In 1923, Muthiah left the Justice Party and joined the Swarajya Party. He participated in the 1923 assembly elections and was elected to the Madras Legislative Council. He was returned to the assembly in the 1926 elections but refused a ministry in accordance with the policies of the Swarajya Party not to participate in the dyarchy. However, he did not like the secret support that his colleagues in the Swarajya Party gave to the P. Subbarayan government. He felt that the assumption of a stance supportive to a government elected under dyarchy was an endorsement of dyarchy itself. He attended the Bombay session of the All India Congress Committee (AICC), at which he raised the issue. He recommended the creation of a committee to investigate this rebellious deeds of the Madras members of the Swarajya Party. However, the committee tabled a report the very next day announcing that the Madras members were not guilty of any anti-party activities. Muthiah dissented with the committee and left the Swarajya Party.

== In the government ==

In 1928, when two of Subbarayan's ministers R. N. Arogyasamy Mudaliar and A. Ranganatha Mudaliar resigned, Subbarayan invited Muthiah to take over the portfolios of education and excise which Ranganatha Mudaliar had held. This time, Muthiah accepted the invitation and served as the Minister of Education and Excise in the independent ministry from 1928 to 1930.
Muthiah Mudaliar is remembered for introducing the Communal G. O. Ms No. 1021 to implement the 1921 order. This act, introduced provisions for reservations for Dalits and increased representation for Indian Christians and Muslims. At the same time, it reduced the reservations for Brahmins from 22% to 16% and non-Brahmins from 48% to 42%. This act was in effect until India's independence on 15 August 1947.

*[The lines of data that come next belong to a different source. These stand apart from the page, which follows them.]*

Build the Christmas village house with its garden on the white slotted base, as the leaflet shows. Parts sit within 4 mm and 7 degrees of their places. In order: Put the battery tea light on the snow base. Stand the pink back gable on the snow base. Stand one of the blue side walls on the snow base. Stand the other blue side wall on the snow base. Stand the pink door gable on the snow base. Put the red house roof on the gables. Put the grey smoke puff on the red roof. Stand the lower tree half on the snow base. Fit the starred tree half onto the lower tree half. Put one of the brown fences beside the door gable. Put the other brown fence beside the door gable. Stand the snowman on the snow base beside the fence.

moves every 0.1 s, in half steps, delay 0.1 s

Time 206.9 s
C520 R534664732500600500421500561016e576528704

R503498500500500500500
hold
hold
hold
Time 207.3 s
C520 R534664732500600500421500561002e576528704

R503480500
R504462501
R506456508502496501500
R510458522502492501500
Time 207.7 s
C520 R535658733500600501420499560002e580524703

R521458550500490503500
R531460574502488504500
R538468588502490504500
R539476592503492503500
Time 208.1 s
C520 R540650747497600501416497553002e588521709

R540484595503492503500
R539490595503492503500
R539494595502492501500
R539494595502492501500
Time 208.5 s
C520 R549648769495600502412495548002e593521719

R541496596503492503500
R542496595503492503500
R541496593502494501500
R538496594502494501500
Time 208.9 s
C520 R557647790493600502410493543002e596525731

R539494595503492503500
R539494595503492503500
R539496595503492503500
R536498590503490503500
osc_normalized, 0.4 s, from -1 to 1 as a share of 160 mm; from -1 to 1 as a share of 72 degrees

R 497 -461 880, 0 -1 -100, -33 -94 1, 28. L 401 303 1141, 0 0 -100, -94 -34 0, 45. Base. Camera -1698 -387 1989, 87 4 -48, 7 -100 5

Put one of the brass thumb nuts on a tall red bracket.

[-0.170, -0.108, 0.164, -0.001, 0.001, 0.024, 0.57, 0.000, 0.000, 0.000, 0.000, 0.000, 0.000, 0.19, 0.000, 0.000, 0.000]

As Minister of Excise, Muthiah launched a Created Excise Propaganda Central Committee along with district committees in order to introduce and implement prohibition in the Presidency. He launched a massive propaganda campaign against consumption of liquor and allocated a record budget of Rs. 4 lakhs (400,000) for propaganda alone. This was probably the most costly propaganda campaign against drinking. Prohibition lasted throughout Subbarayan's tenure but was discontinued by the successor Justice Party regime. As late as August 1934, Rev. Herbert Naderson, Secretary of the Prohibition League, praised Muthiah's efforts at the Imperial Institute at London.

== Death ==

Muthiah Mudaliar died on 15 July 1953, at the age of 70.

== Legacy ==

Muthiah was regarded by his colleagues and followers as simple, practical and overzealous. He lived in the same house until his death. He was commended in the legislative assembly by India's first woman legislator, Muthulakshmi Reddy, for his efforts at women's empowerment such as introduction of a provision for a woman director for the public health department, increasing maternity and child welfare staff and for the provision of a government grant to the Red Cross health school.